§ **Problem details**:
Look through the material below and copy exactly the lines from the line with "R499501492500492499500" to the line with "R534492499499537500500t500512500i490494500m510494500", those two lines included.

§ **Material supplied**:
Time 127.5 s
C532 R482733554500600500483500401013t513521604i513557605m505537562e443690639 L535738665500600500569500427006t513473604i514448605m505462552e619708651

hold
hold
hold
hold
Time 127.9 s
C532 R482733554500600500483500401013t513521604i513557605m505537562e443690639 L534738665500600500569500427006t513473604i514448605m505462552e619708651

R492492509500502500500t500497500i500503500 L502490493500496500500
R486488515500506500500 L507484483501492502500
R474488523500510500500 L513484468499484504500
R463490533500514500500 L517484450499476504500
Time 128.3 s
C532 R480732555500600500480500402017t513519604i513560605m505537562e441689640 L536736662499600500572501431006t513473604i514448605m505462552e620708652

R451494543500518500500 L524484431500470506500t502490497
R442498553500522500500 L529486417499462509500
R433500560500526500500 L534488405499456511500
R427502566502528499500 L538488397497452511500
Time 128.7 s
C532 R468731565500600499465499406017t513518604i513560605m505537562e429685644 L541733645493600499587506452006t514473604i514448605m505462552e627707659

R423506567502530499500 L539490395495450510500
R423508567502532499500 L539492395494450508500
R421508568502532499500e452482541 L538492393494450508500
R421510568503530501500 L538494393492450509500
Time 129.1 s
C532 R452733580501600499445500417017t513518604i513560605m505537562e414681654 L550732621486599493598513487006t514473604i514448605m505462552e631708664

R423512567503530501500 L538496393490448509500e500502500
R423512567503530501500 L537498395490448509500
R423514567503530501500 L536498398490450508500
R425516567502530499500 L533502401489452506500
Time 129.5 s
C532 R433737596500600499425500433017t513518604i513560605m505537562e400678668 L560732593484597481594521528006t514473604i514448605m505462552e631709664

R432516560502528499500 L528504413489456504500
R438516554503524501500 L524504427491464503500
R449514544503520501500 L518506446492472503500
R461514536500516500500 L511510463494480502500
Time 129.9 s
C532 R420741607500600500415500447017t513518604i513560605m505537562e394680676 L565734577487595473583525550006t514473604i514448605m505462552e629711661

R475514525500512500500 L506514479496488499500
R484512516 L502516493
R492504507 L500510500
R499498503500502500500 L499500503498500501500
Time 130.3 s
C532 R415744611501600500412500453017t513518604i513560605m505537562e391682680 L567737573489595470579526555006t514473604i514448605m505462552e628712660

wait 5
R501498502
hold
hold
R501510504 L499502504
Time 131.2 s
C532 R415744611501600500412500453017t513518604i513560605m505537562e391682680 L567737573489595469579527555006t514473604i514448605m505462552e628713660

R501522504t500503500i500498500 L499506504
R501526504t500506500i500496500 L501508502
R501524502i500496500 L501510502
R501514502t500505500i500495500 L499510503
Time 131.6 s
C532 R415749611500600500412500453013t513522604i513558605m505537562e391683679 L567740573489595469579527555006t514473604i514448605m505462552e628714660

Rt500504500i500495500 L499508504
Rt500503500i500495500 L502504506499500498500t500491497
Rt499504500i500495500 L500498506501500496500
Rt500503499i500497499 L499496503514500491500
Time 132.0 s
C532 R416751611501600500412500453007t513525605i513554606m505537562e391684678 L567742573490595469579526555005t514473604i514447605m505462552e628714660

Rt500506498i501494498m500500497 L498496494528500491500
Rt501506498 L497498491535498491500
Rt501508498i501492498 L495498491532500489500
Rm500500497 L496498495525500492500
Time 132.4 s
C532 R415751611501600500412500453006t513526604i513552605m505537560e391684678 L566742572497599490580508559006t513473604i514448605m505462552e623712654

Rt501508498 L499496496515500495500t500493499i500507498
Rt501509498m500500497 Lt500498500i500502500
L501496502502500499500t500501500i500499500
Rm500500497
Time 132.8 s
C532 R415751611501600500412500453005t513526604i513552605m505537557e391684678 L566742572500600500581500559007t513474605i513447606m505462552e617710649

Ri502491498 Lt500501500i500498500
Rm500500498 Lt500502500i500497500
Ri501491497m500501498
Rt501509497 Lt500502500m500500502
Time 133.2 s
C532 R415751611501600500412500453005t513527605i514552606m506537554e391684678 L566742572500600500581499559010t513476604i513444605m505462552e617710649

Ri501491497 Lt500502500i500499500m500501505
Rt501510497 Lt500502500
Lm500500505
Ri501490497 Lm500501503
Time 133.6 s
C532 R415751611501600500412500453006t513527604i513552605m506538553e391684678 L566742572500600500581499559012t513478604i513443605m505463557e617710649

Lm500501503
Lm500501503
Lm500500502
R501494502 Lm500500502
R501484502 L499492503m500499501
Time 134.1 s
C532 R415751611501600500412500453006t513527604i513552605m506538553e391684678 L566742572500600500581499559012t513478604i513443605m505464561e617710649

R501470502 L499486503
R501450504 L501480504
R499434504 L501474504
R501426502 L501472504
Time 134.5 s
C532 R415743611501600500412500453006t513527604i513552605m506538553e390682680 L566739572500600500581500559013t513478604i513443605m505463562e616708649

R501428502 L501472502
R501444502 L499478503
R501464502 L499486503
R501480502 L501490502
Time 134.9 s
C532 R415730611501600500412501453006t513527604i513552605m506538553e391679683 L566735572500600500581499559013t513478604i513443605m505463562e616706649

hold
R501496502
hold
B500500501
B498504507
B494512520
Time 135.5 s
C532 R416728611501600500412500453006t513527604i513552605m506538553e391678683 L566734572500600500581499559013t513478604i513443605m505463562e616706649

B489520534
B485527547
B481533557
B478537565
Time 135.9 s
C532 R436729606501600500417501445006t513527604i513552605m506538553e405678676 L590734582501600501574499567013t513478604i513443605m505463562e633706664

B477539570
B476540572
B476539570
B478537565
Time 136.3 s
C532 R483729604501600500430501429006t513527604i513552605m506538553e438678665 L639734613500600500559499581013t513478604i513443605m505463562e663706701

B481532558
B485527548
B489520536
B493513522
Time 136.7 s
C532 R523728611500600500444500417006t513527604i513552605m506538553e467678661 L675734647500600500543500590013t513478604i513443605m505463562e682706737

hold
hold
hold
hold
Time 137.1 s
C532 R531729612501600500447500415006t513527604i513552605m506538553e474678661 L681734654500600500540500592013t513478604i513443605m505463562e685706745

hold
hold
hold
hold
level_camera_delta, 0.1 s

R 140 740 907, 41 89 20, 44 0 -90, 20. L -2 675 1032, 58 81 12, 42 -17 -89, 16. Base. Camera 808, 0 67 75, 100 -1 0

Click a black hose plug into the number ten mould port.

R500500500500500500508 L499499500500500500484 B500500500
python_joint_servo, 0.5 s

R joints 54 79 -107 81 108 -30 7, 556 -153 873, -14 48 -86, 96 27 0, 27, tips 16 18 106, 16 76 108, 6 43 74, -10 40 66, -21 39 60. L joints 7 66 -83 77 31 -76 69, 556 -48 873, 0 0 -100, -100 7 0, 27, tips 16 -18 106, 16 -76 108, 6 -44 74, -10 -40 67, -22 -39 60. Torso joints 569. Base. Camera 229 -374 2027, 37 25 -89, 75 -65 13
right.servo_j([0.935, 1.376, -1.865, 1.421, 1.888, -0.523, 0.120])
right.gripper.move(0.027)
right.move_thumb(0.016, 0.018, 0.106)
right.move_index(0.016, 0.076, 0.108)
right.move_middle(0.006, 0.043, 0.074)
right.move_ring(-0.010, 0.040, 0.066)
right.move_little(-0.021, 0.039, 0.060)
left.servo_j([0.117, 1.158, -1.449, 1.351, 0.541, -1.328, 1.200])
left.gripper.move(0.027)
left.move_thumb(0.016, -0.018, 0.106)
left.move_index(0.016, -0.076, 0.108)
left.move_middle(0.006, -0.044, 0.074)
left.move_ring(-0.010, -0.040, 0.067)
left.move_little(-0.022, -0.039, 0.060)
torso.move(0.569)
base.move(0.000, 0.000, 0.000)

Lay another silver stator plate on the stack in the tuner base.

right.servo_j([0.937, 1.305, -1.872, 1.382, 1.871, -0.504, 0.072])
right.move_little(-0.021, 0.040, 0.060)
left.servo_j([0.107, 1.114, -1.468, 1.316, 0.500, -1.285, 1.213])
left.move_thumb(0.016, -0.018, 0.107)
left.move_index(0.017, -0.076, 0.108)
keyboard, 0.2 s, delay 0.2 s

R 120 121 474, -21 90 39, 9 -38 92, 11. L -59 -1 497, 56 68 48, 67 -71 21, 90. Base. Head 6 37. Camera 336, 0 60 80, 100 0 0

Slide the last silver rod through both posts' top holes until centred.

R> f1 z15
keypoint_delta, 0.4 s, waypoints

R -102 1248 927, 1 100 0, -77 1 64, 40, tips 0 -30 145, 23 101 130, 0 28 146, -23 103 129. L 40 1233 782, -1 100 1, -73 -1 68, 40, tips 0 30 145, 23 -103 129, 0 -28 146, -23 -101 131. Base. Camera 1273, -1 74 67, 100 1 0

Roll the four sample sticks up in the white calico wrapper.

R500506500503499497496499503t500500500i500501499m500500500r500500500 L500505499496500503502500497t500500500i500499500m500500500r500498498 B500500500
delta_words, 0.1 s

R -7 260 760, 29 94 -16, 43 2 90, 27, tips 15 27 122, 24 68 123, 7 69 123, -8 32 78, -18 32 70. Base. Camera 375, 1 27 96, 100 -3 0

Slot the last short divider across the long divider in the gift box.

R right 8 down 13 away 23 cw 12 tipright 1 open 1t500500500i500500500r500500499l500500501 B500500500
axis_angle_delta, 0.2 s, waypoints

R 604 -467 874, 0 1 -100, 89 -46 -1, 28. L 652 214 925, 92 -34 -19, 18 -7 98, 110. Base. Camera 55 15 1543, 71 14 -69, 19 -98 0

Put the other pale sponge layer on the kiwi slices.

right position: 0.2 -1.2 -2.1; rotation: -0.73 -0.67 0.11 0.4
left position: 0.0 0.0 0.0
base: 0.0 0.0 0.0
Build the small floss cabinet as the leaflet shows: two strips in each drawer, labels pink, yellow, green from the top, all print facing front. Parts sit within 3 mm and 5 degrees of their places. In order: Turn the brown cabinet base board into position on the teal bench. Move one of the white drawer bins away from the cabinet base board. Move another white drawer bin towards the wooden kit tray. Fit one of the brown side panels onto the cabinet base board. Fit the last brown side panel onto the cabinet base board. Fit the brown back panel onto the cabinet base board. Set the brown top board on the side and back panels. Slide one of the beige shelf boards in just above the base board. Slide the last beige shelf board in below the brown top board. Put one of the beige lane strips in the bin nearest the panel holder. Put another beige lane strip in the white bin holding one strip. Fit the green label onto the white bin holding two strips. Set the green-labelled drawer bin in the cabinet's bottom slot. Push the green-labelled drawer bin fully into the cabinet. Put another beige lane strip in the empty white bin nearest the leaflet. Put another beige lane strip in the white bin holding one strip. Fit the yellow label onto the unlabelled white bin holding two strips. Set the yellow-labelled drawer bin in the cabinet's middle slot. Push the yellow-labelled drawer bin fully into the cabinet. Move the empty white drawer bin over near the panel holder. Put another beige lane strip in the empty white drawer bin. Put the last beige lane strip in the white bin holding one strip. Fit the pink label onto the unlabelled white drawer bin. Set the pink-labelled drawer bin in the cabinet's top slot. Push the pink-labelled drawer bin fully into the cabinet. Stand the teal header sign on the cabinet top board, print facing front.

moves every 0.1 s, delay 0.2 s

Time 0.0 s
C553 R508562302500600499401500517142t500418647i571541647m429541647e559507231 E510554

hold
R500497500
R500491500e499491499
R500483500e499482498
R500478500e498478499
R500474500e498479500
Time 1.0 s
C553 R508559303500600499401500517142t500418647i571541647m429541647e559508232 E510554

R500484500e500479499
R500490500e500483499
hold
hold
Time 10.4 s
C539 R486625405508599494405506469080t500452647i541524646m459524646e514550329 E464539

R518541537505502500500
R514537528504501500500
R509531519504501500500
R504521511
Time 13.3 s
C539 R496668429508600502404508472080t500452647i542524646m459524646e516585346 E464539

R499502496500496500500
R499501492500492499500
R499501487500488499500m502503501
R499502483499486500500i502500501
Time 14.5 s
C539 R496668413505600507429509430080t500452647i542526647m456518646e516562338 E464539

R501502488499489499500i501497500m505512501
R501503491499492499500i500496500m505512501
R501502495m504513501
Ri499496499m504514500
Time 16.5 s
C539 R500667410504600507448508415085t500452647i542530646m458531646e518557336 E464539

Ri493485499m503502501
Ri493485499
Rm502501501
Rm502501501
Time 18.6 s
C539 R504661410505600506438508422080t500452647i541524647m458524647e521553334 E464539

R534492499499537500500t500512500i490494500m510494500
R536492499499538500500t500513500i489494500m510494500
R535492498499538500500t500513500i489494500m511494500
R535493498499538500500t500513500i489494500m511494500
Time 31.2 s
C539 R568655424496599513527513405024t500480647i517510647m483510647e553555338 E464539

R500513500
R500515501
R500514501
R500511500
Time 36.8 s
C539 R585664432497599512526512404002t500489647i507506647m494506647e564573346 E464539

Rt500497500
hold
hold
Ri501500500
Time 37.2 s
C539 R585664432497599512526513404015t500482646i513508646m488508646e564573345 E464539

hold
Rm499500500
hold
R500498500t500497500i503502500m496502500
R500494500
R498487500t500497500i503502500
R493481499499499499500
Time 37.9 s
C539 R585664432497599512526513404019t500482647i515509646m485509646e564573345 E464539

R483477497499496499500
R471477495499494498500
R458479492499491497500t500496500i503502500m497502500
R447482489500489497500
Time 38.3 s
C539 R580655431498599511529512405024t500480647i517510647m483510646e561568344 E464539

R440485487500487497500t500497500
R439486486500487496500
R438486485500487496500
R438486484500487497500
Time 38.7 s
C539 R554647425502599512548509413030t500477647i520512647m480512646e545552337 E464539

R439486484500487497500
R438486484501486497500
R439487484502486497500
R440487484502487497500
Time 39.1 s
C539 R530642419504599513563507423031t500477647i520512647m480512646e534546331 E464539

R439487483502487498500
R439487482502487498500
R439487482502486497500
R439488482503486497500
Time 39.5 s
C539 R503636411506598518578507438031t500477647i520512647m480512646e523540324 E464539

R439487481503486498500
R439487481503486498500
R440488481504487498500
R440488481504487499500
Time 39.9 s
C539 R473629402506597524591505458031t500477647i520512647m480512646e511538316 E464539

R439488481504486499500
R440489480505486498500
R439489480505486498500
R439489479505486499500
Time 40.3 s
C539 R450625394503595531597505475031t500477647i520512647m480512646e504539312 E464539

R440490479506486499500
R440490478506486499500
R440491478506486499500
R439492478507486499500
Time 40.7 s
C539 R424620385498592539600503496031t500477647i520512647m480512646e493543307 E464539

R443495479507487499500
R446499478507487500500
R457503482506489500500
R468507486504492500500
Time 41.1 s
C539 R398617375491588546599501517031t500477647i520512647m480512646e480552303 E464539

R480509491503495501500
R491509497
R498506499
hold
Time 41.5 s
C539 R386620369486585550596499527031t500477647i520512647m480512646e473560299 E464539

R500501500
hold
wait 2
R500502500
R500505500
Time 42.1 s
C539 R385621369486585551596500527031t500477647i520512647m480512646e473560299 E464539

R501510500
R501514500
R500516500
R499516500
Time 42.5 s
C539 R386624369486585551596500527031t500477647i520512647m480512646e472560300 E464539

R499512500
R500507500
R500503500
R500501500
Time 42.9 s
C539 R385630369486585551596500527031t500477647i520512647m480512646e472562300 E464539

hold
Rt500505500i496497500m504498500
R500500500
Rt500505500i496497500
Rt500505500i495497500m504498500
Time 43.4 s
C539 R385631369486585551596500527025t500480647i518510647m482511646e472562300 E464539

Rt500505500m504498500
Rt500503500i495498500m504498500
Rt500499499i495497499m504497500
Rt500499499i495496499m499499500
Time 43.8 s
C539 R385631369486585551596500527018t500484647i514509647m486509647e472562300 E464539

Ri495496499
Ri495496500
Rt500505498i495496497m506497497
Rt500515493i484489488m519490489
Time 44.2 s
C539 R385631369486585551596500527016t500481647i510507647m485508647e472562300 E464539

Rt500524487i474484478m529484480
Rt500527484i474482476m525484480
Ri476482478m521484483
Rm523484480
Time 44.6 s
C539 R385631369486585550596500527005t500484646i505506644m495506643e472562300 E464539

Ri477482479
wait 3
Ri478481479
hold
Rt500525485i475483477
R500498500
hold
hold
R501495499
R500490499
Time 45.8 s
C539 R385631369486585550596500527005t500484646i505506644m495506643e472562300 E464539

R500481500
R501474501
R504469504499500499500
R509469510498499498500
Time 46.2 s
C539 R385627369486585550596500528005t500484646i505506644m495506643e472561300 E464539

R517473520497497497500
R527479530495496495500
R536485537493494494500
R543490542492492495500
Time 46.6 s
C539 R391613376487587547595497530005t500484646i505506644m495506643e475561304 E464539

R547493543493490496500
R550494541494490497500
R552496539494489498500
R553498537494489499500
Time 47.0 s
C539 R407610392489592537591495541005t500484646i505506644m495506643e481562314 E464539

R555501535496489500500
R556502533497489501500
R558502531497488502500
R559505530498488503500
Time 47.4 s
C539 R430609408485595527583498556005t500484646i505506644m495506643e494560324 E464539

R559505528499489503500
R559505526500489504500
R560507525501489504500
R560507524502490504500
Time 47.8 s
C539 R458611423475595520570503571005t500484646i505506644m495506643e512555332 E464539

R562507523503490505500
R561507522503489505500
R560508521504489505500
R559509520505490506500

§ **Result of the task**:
R499501492500492499500
R499501487500488499500m502503501
R499502483499486500500i502500501
Time 14.5 s
C539 R496668413505600507429509430080t500452647i542526647m456518646e516562338 E464539

R501502488499489499500i501497500m505512501
R501503491499492499500i500496500m505512501
R501502495m504513501
Ri499496499m504514500
Time 16.5 s
C539 R500667410504600507448508415085t500452647i542530646m458531646e518557336 E464539

Ri493485499m503502501
Ri493485499
Rm502501501
Rm502501501
Time 18.6 s
C539 R504661410505600506438508422080t500452647i541524647m458524647e521553334 E464539

R534492499499537500500t500512500i490494500m510494500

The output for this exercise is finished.